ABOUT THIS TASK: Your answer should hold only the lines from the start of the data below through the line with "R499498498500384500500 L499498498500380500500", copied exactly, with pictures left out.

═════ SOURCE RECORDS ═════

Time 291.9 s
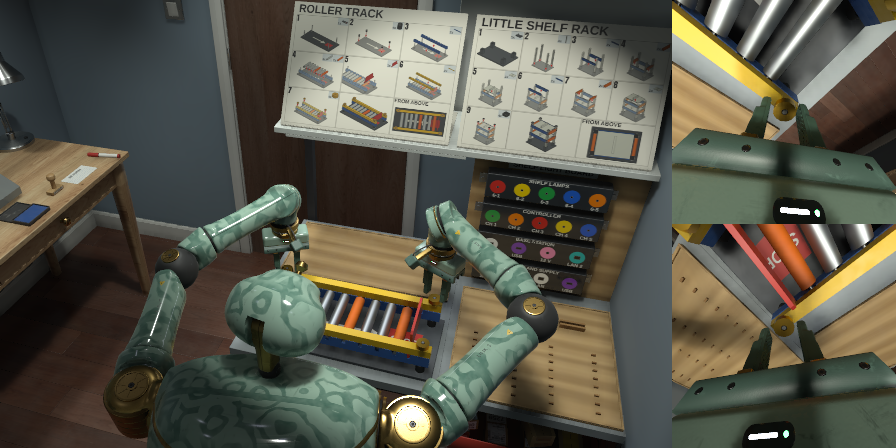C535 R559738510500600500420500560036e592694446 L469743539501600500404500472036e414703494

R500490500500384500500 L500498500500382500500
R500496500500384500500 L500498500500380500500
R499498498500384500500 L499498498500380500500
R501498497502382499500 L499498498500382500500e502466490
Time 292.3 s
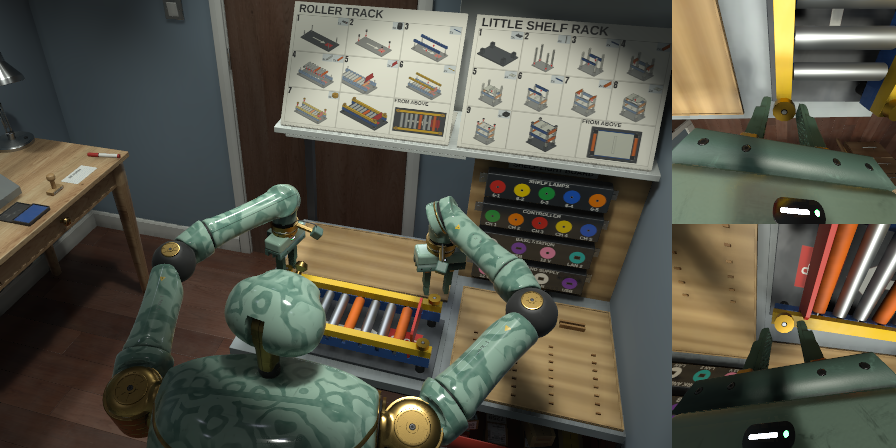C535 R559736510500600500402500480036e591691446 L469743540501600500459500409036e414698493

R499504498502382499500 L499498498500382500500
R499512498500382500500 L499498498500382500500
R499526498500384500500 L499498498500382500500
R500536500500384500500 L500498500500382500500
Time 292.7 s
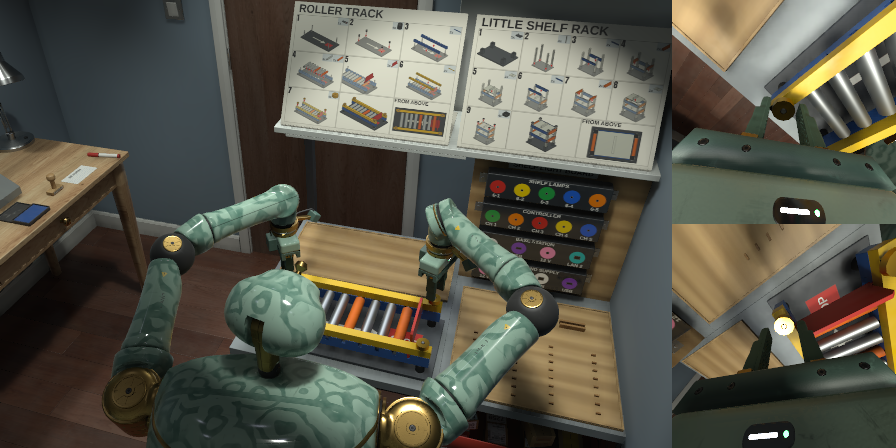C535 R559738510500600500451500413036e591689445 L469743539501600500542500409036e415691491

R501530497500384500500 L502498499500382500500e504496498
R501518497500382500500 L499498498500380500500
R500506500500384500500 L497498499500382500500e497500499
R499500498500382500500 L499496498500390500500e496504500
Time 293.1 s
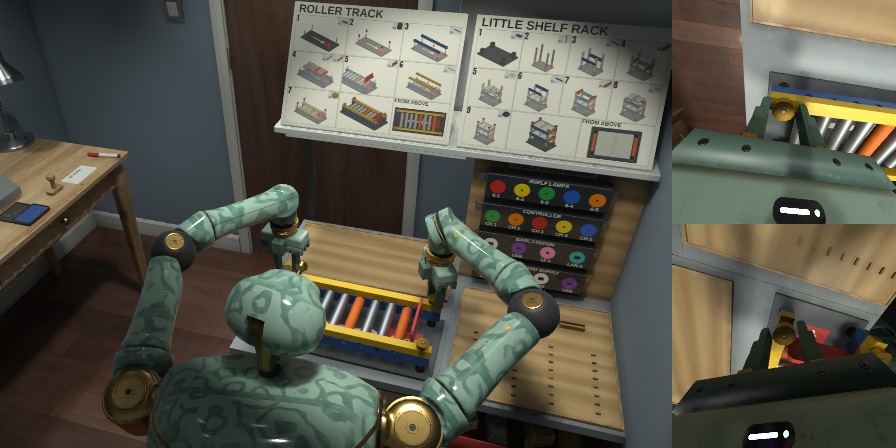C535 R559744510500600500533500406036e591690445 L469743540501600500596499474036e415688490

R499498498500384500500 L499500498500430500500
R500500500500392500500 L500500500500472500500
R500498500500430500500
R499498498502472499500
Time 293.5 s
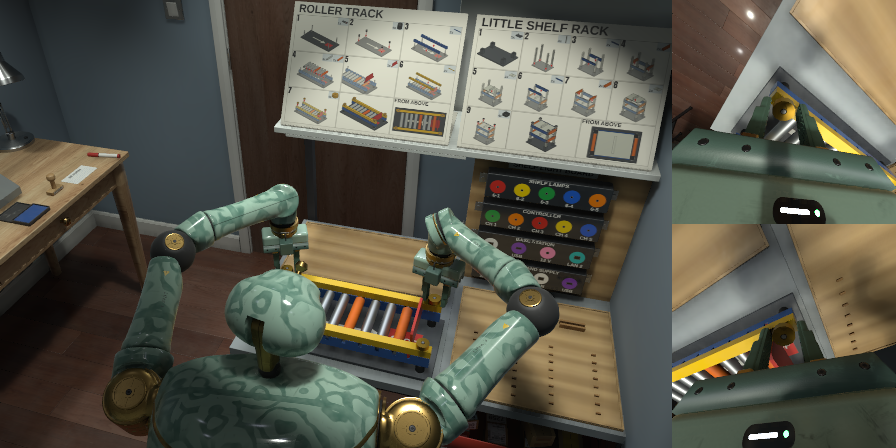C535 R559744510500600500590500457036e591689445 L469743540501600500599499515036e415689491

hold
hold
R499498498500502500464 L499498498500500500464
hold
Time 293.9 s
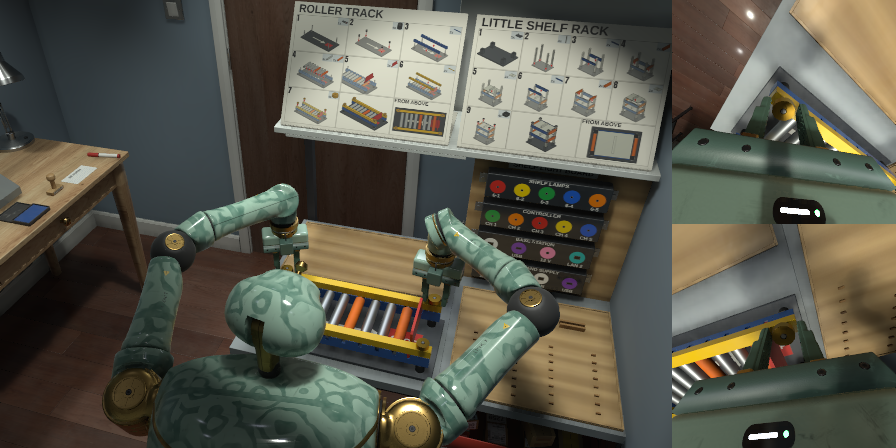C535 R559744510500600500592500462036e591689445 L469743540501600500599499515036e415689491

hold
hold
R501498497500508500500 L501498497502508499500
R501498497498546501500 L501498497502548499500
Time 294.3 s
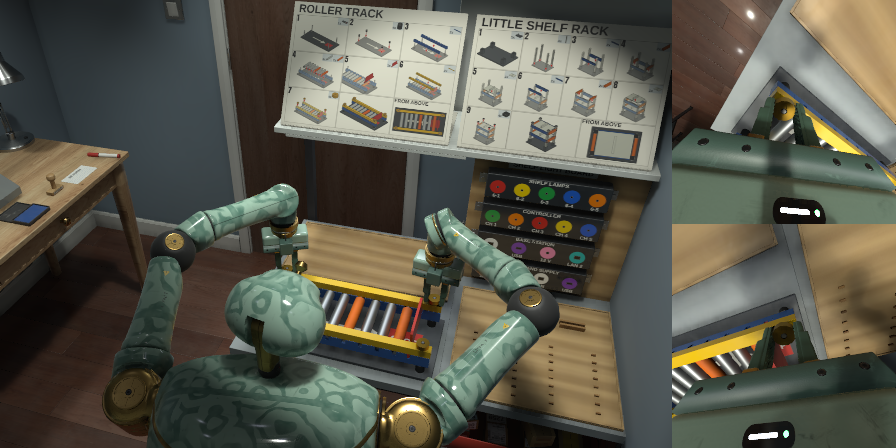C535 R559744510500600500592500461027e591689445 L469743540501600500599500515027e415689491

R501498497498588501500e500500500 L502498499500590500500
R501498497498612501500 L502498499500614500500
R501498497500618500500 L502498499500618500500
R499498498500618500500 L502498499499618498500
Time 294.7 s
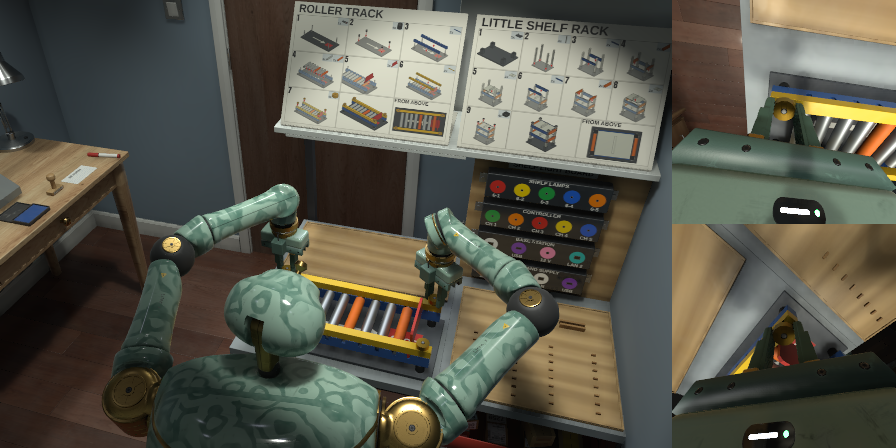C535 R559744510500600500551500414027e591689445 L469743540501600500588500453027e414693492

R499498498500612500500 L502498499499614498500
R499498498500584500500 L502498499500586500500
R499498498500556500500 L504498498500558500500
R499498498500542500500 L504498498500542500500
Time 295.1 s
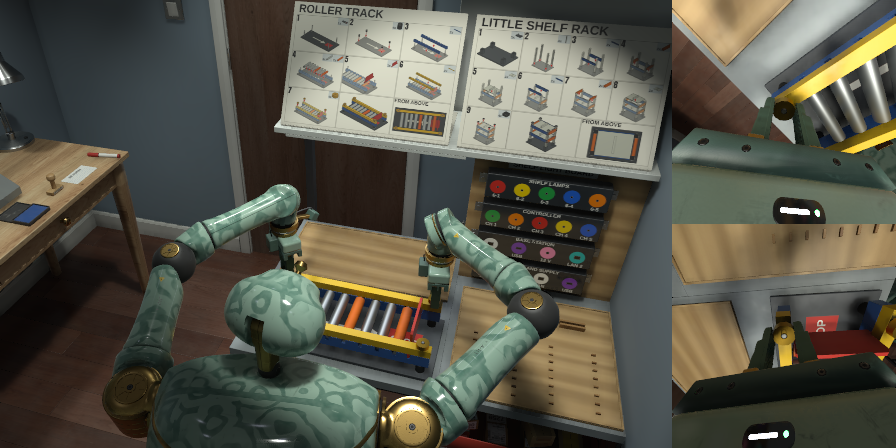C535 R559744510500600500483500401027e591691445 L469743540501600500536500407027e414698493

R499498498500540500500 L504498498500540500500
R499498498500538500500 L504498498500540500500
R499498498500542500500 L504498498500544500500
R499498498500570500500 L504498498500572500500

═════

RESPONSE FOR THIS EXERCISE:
Time 291.9 s
C535 R559738510500600500420500560036e592694446 L469743539501600500404500472036e414703494

R500490500500384500500 L500498500500382500500
R500496500500384500500 L500498500500380500500
R499498498500384500500 L499498498500380500500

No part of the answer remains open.